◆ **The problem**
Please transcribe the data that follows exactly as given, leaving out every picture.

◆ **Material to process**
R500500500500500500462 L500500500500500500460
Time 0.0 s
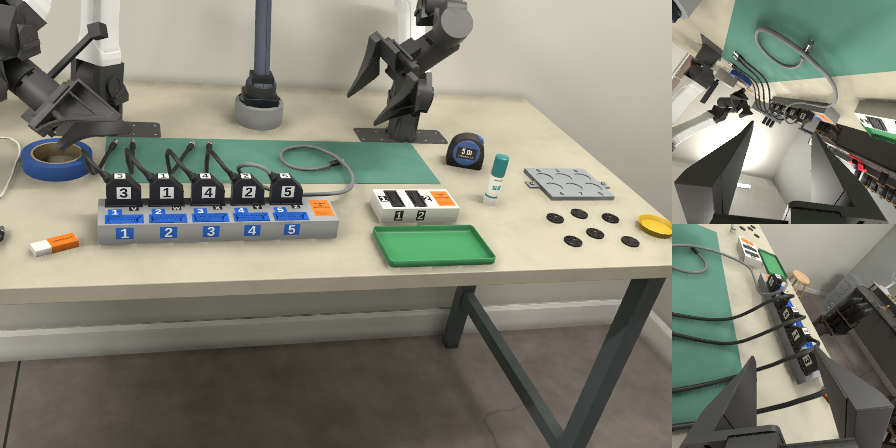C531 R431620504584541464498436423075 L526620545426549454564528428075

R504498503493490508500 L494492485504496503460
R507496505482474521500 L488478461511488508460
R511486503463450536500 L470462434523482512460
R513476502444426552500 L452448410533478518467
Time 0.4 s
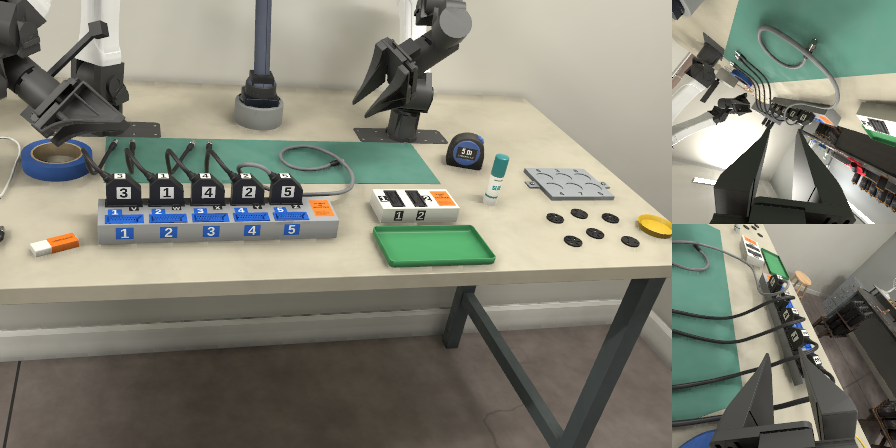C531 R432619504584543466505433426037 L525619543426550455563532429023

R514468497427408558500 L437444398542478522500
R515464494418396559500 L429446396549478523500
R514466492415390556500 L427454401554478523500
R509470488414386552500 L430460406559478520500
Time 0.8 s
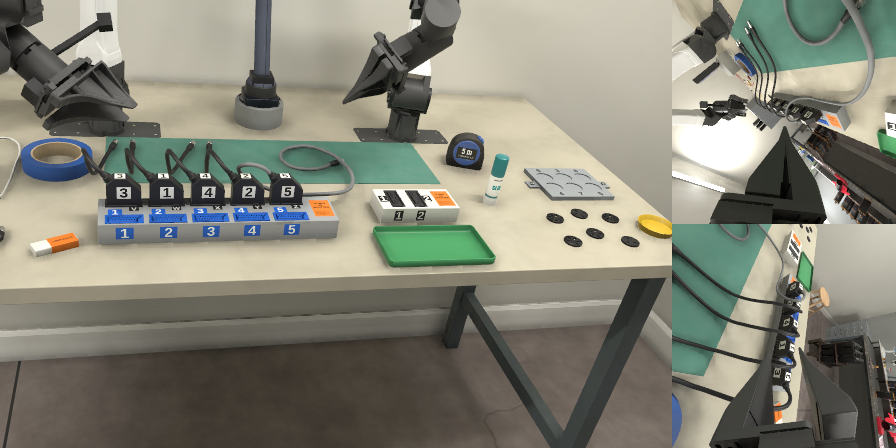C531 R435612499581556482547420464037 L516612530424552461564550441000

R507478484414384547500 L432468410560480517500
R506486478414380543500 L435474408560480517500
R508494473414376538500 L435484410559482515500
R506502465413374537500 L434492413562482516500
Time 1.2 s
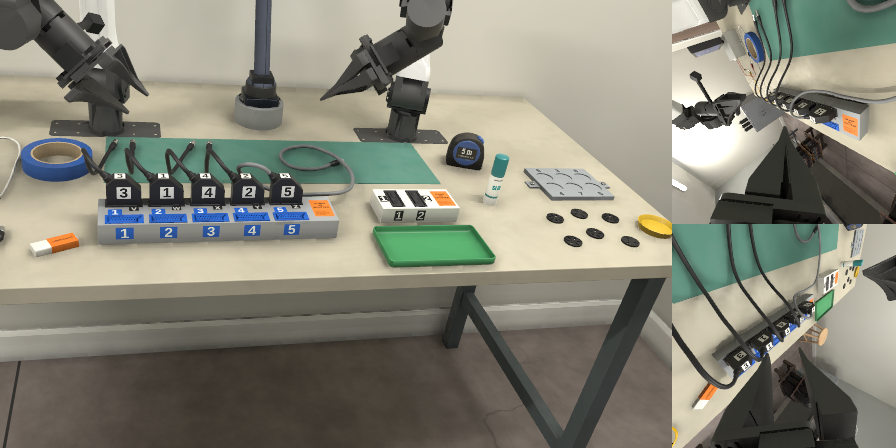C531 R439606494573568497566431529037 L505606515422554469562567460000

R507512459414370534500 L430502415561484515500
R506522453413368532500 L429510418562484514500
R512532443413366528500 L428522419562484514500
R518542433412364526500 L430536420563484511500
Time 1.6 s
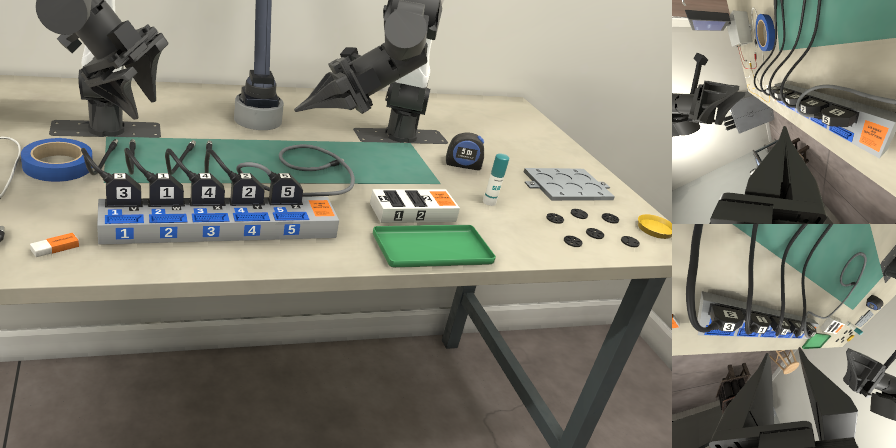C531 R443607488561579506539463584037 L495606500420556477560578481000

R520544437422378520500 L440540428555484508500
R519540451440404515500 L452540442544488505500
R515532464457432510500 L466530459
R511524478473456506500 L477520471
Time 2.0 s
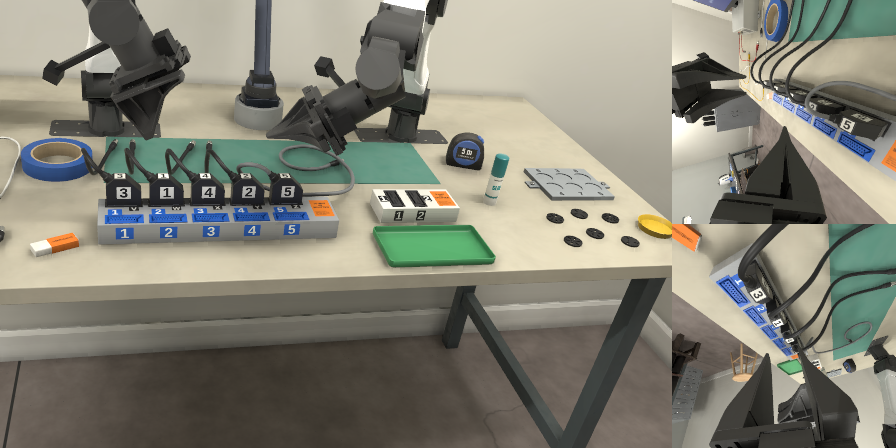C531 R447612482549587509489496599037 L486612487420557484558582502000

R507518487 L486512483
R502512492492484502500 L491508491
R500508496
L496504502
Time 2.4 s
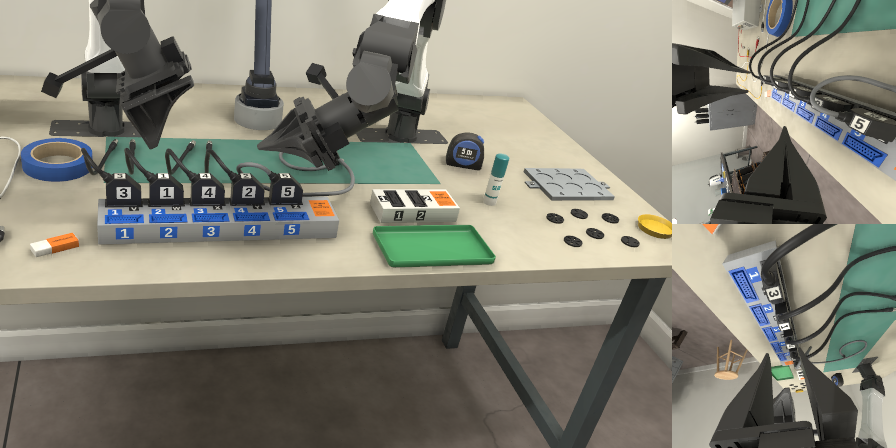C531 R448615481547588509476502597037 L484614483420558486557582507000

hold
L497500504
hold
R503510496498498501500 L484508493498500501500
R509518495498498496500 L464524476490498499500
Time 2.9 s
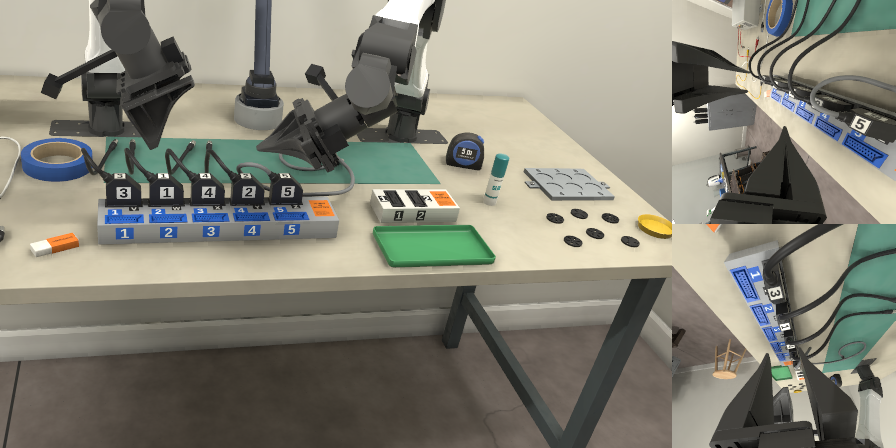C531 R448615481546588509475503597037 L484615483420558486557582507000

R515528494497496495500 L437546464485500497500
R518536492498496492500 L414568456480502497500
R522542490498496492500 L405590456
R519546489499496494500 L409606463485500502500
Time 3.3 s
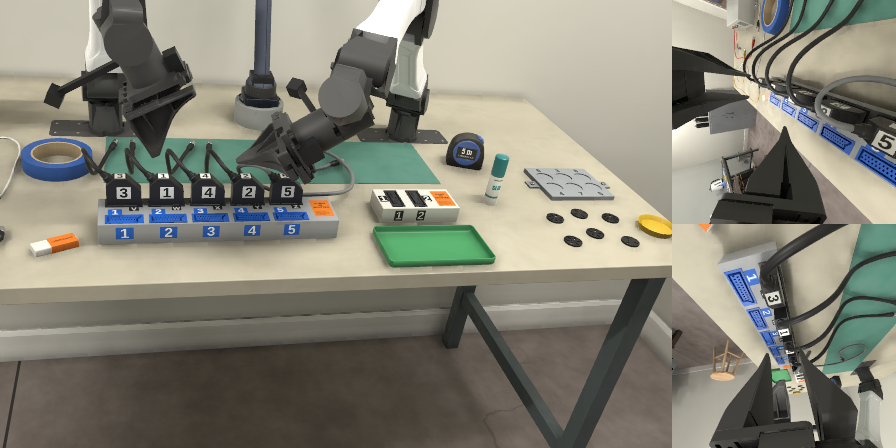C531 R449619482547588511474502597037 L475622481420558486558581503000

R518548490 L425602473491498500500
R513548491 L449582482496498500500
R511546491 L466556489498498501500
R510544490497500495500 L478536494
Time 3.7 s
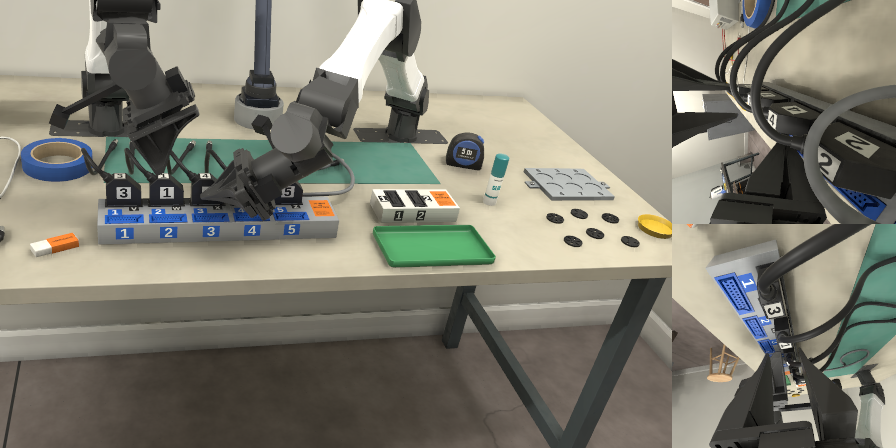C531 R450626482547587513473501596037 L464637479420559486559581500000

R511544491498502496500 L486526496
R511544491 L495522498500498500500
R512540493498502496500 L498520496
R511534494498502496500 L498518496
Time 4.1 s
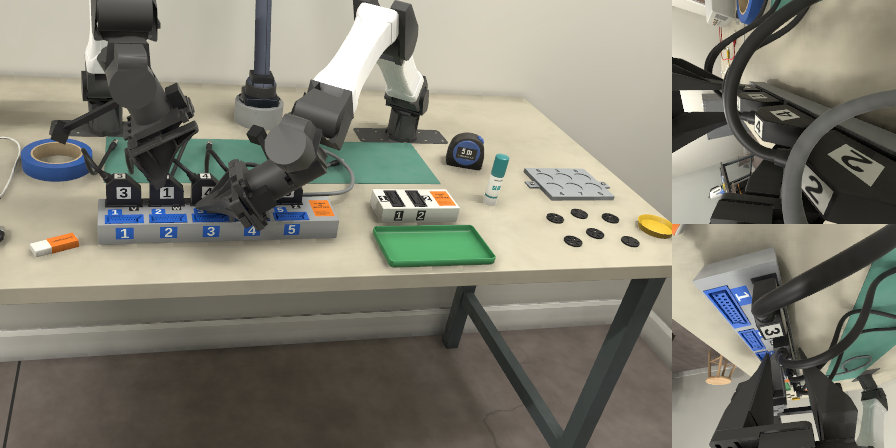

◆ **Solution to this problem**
R500500500500500500462 L500500500500500500460
Time 0.0 s
C531 R431620504584541464498436423075 L526620545426549454564528428075

R504498503493490508500 L494492485504496503460
R507496505482474521500 L488478461511488508460
R511486503463450536500 L470462434523482512460
R513476502444426552500 L452448410533478518467
Time 0.4 s
C531 R432619504584543466505433426037 L525619543426550455563532429023

R514468497427408558500 L437444398542478522500
R515464494418396559500 L429446396549478523500
R514466492415390556500 L427454401554478523500
R509470488414386552500 L430460406559478520500
Time 0.8 s
C531 R435612499581556482547420464037 L516612530424552461564550441000

R507478484414384547500 L432468410560480517500
R506486478414380543500 L435474408560480517500
R508494473414376538500 L435484410559482515500
R506502465413374537500 L434492413562482516500
Time 1.2 s
C531 R439606494573568497566431529037 L505606515422554469562567460000

R507512459414370534500 L430502415561484515500
R506522453413368532500 L429510418562484514500
R512532443413366528500 L428522419562484514500
R518542433412364526500 L430536420563484511500
Time 1.6 s
C531 R443607488561579506539463584037 L495606500420556477560578481000

R520544437422378520500 L440540428555484508500
R519540451440404515500 L452540442544488505500
R515532464457432510500 L466530459
R511524478473456506500 L477520471
Time 2.0 s
C531 R447612482549587509489496599037 L486612487420557484558582502000

R507518487 L486512483
R502512492492484502500 L491508491
R500508496
L496504502
Time 2.4 s
C531 R448615481547588509476502597037 L484614483420558486557582507000

hold
L497500504
hold
R503510496498498501500 L484508493498500501500
R509518495498498496500 L464524476490498499500
Time 2.9 s
C531 R448615481546588509475503597037 L484615483420558486557582507000

R515528494497496495500 L437546464485500497500
R518536492498496492500 L414568456480502497500
R522542490498496492500 L405590456
R519546489499496494500 L409606463485500502500
Time 3.3 s
C531 R449619482547588511474502597037 L475622481420558486558581503000

R518548490 L425602473491498500500
R513548491 L449582482496498500500
R511546491 L466556489498498501500
R510544490497500495500 L478536494
Time 3.7 s
C531 R450626482547587513473501596037 L464637479420559486559581500000

R511544491498502496500 L486526496
R511544491 L495522498500498500500
R512540493498502496500 L498520496
R511534494498502496500 L498518496
Time 4.1 s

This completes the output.